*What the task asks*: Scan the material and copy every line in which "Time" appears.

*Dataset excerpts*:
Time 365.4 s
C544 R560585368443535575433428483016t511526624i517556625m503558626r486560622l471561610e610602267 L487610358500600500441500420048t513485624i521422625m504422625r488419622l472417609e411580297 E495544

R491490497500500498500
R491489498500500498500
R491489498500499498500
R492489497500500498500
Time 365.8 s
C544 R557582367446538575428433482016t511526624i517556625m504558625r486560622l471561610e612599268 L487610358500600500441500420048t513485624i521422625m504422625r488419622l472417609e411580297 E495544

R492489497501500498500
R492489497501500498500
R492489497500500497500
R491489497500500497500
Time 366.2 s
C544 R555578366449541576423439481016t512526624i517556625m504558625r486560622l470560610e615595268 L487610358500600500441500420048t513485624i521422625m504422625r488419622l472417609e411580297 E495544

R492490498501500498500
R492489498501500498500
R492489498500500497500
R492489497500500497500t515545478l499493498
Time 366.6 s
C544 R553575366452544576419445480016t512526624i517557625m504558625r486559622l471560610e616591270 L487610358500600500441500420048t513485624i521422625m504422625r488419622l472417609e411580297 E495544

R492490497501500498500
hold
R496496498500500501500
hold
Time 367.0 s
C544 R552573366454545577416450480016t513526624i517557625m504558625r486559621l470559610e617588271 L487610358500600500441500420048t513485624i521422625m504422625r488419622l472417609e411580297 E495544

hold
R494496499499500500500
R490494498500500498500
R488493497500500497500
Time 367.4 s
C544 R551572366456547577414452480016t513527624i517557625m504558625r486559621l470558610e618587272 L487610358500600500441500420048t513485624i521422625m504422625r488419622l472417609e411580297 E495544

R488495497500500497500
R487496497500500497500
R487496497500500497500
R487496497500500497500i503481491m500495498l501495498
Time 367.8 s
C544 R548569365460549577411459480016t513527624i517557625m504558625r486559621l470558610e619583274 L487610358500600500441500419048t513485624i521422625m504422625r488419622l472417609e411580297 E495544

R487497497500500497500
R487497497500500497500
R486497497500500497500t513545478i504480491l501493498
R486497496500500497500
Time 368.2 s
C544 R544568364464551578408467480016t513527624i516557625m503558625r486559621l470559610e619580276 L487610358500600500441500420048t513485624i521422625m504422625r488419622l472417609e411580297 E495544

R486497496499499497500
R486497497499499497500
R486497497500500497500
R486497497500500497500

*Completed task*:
Time 365.4 s
Time 365.8 s
Time 366.2 s
Time 366.6 s
Time 367.0 s
Time 367.4 s
Time 367.8 s
Time 368.2 s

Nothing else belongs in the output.